The increase in external debt by Rs.145 billion was not entirely on account of fresh net external borrowing but was also contributed by significant translational losses on account of appreciation of international currencies against US Dollar and depreciation of Pak Rupee against US Dollar. 

            It is therefore evident that the sole purpose of analyzing the debt over such short period of time is to create sensations or the writer clearly lacks the understanding to distinguish between public debt management and cash management operations of the government.

            The news report made a false claim that the government has made amendments in the Fiscal Responsibility and Debt Limitation (FRDL) Act, 2005 to conceal the worsening debt picture. In fact, most of the clauses of FRDL Act were outdated and the present government not only updated the clauses in accordance with the present economic realities but also defined path with an objective to improve the fiscal and debt situation of the country along with formalizing the definition of public debt. It is important to note that these amendments were made regardless of the tenure of any political government to clearly define a debt reduction path. Accordingly, the gross public debt numbers are consistent and unchanged as reported in the government publications in the past. Further, the total debt numbers are consistent with international reporting standards i.e. “IMF Public Sector Debt Statistics Guide for Compilers and Users (2013)”. Such narration only intends to mislead the public regarding public debt data integrity based on lack of understanding of the public debt management, disregarding the Fiscal Responsibility and Debt Limitation Act approved by the parliament.

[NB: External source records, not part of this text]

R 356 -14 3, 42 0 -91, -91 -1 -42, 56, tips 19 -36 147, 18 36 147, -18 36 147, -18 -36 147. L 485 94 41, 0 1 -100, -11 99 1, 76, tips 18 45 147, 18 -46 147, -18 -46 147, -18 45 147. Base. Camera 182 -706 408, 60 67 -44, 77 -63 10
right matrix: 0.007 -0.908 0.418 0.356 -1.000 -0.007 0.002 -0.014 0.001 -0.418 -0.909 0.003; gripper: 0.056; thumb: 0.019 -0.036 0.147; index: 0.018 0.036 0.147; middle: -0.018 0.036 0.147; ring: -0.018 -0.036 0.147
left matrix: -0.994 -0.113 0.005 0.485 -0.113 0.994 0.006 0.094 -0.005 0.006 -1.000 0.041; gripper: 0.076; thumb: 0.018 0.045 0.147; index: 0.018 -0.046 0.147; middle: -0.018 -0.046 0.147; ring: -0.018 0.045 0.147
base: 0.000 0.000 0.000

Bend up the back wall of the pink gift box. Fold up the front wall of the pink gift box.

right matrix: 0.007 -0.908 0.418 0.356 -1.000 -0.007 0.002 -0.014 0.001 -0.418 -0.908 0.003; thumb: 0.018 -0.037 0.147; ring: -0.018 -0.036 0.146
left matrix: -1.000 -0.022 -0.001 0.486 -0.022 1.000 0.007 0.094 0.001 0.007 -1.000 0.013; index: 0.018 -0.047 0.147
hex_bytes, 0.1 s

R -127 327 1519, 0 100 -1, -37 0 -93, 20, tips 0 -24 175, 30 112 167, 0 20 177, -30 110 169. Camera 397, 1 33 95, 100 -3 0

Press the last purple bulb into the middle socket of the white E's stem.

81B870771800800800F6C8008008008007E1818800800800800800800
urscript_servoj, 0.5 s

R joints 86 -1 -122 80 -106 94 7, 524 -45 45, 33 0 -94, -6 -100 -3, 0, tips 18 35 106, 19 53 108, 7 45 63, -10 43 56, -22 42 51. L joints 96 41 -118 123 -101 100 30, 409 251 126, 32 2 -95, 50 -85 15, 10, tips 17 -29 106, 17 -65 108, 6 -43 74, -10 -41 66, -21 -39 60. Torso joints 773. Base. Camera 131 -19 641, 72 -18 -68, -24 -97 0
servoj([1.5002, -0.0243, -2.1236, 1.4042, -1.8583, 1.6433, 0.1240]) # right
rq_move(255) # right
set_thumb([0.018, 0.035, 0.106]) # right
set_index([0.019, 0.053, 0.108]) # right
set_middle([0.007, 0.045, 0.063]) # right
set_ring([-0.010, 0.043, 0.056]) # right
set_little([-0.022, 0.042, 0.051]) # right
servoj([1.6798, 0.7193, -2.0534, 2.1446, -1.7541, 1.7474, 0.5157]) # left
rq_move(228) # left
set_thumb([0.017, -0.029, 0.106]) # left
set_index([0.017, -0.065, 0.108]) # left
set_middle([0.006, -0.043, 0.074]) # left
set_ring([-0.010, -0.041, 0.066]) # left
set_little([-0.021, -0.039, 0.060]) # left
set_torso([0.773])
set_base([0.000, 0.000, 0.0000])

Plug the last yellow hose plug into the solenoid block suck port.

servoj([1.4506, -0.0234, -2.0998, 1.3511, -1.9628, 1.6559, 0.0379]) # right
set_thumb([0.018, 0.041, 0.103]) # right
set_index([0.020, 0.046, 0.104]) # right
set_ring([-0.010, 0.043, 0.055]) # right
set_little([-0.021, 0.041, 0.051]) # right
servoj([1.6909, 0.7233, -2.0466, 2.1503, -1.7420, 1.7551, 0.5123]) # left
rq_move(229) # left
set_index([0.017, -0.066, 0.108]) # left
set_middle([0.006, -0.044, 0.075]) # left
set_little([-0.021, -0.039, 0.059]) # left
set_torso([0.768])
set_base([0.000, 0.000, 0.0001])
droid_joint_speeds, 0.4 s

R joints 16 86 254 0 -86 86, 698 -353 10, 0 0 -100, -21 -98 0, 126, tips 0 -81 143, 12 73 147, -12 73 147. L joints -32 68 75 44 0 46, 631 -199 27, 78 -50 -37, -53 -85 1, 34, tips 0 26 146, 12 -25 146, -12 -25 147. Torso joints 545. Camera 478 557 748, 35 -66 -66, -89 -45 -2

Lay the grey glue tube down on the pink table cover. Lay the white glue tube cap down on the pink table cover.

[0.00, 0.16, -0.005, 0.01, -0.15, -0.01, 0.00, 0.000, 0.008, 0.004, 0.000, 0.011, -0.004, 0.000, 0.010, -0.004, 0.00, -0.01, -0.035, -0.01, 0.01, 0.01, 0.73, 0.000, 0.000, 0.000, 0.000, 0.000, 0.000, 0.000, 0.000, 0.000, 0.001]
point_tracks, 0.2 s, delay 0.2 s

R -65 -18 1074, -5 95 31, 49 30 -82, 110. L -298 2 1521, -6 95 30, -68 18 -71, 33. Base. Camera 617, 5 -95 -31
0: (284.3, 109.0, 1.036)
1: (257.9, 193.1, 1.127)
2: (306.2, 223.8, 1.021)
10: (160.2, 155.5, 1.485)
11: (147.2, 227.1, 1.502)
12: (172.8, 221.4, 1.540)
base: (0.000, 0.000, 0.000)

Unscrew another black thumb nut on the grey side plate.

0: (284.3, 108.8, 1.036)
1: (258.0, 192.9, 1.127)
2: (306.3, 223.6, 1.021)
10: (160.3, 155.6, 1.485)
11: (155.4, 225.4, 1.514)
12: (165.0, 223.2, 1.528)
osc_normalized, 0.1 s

            In another recent publication dated November 11, 2017, the writer unduly alleged that the government has inordinately delayed the release of a critical quarterly report on public debt management as the country’s debt indicators have worsened in the past one year. It is to be clarified that the government has never published risk report on debt management on quarterly basis even during IMF program. The matter was discussed with the IMF during IMF EFF program and it was explained that debt indicators do not change much in a span of three months and accordingly publishing risk report on quarterly basis does not provide much insight into debt risk indicators. The same was explained to writer, however as always, he chooses to ignore the facts and tried to create sensations through misreporting. The risk report at end June 2017 will be published on Finance Division website shortly. Furthermore, the said report also misrepresented the facts in November 11, 2017 report by attributing a false statement with a senior official which was later removed from the epaper but was not taken back in the print version of the paper to avoid embarrassment to the paper about this blatant misrepresentation.